Without stricter regulations, the future could get even weirder. People could launch bright satellites, to intentionally get the attention of people around the globe. And they already have: In January 2018, a New Zealand company launched a satellite called “humanity star.” It was basically a disco ball in low Earth orbit. Its creators hoped the light from the satellite would “create a shared experience for everyone on the planet.” Many astronomers were not delighted, likening it to “space graffitti.”
Perhaps the humanity star is just a precursor to even bigger and brighter displays in the night sky. There’s no explicit international ban, Wired reports, on advertising in space. There’s at least one company hoping to arrange satellites in the sky to get people to buy more soda. The night sky is enormous, and viewable to everyone on the planet. It’s the perfect billboard.

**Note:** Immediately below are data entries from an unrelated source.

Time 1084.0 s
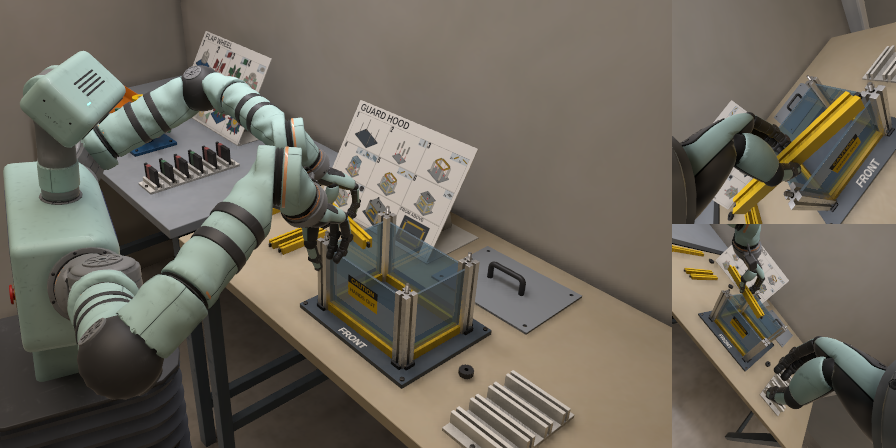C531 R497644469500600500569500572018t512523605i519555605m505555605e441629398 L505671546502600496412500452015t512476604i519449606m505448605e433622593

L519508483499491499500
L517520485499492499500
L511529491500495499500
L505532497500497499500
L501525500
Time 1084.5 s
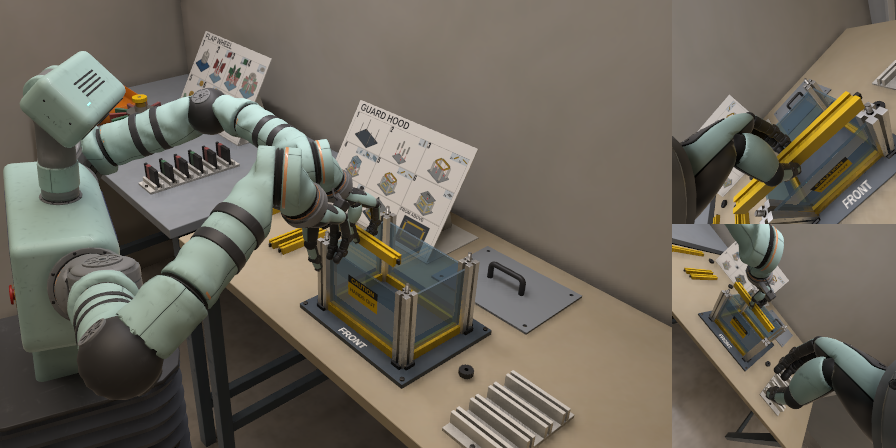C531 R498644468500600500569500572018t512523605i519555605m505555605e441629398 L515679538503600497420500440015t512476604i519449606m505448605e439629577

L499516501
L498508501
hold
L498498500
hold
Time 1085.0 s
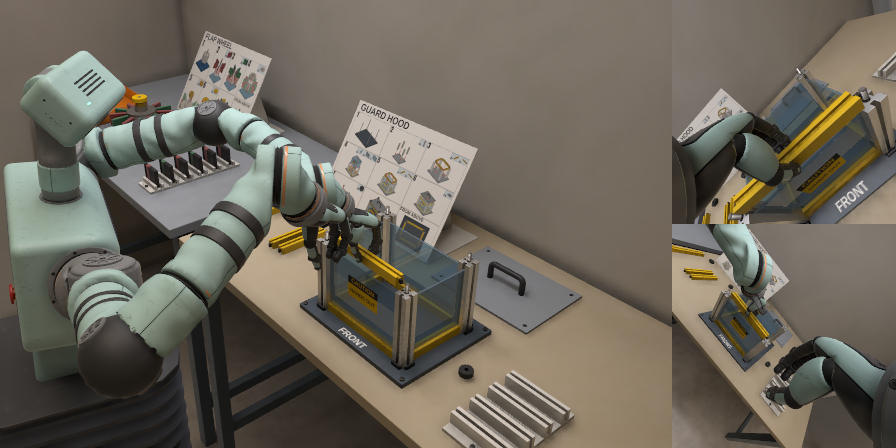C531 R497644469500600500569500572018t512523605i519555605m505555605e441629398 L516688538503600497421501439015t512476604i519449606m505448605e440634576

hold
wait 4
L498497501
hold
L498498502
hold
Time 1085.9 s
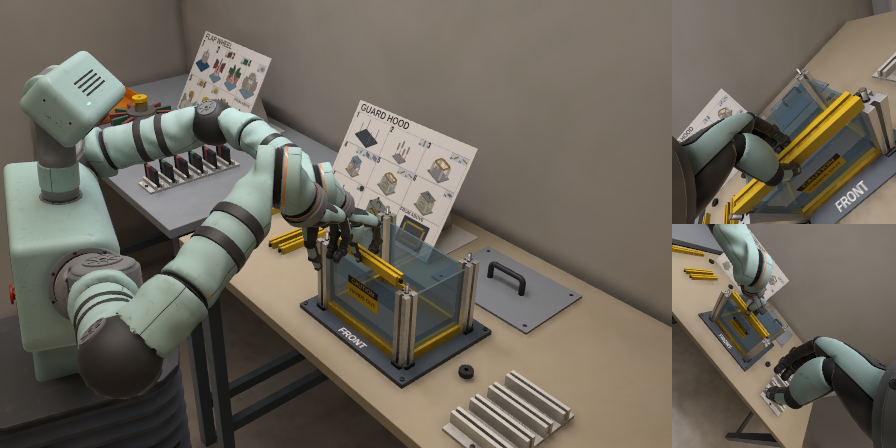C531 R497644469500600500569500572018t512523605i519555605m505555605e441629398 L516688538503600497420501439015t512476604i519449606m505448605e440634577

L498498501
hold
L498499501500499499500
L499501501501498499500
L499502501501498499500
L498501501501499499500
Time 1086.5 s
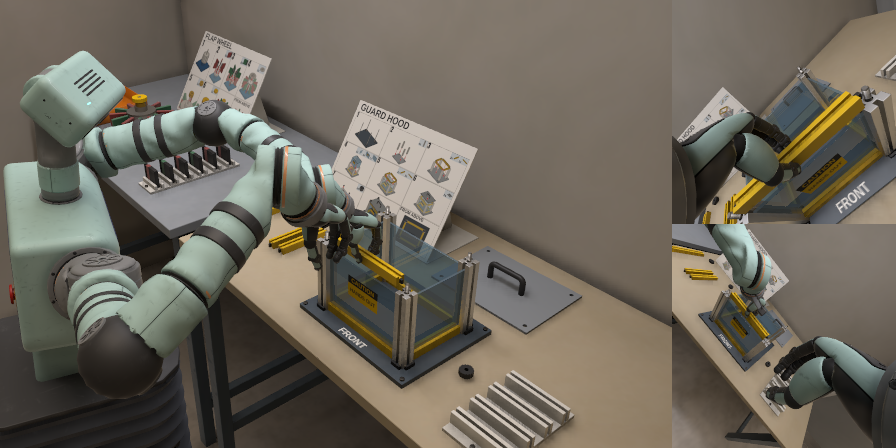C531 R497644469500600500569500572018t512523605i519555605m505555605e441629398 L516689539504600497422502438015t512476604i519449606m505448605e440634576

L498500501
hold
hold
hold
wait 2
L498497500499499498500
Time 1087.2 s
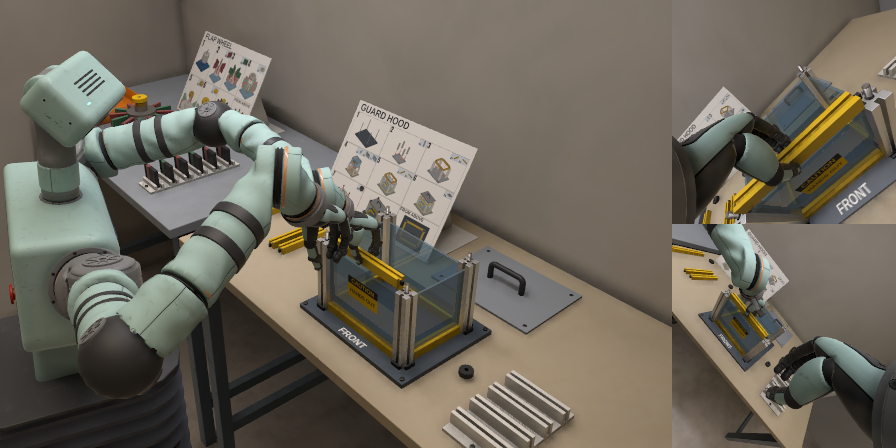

“There’s a huge driver for us to ring the alarm and try to bring some visibility to this now,” Johnson, of Northwestern, says. “This is just the tip of the iceberg.”
Maybe with some more visibility, astronomers can convince the nations of the world to make sure the night sky remains clear for telescopes. But the fear is, at the end of the day, commercial interests will win over scientific ones. SpaceX “might have good intentions, but they’re still a company, they’re still out to make money,” Johnson says.
The astronomers I spoke with for this story all see the merits of Starlink, and satellite constellations at large. Too much of the world is cut off from internet access. “Astronomers aren’t asking for there to be no Starlink, and for there to be no satellites,” Johnson says. “But to at least do it in a way that takes into account that other people want a night sky.”
The American Astronomical Society recently convened a working group to try to thread this needle. “The goal of Starlink is to provide worldwide internet service, an aspiration we do not want to impede,” working group astronomer Kelsie Krafton writes. “We do not want to give up access to optical observations from the ground.”
Then, there are impacts to changing the night sky that go beyond science or the internet. The night sky, when seen from dark places, represents the ultimate wilderness — a pristine view of nature that humans have barely touched. What does changing that mean?
“Every culture throughout time ... has valued the night sky, and many have enormously meaningful (and sometimes very practical) traditions of naked-eye observation, woven right into their culture,” Kathryn Denning, an anthropologist at York University who studies the ethics of space exploration, writes in an email. Cultural heritage, she says, is “taken seriously at the United Nations level, but to my knowledge it hasn’t translated into rules for satellites yet.” Even some animals use starlight for navigation, and it’s hard to know if constellation satellites will have an impact on them, too.
Casey, the UT Austin astronomer, wants the world to know that messing with the night sky removes “the one thing that all humans have had in the past 200,000 years, millions of years, it’s always been there.” That’s not something to be taken lightly.
“My whole attachment to science and pursuing this as a career dates back to seeing the night sky as a child and being mesmerized,” she says. “Astronomy is a unique science: we can’t tinker with things in a lab, experimenting on stars. The entire science is looking up at the sky, and losing that would be tragic.”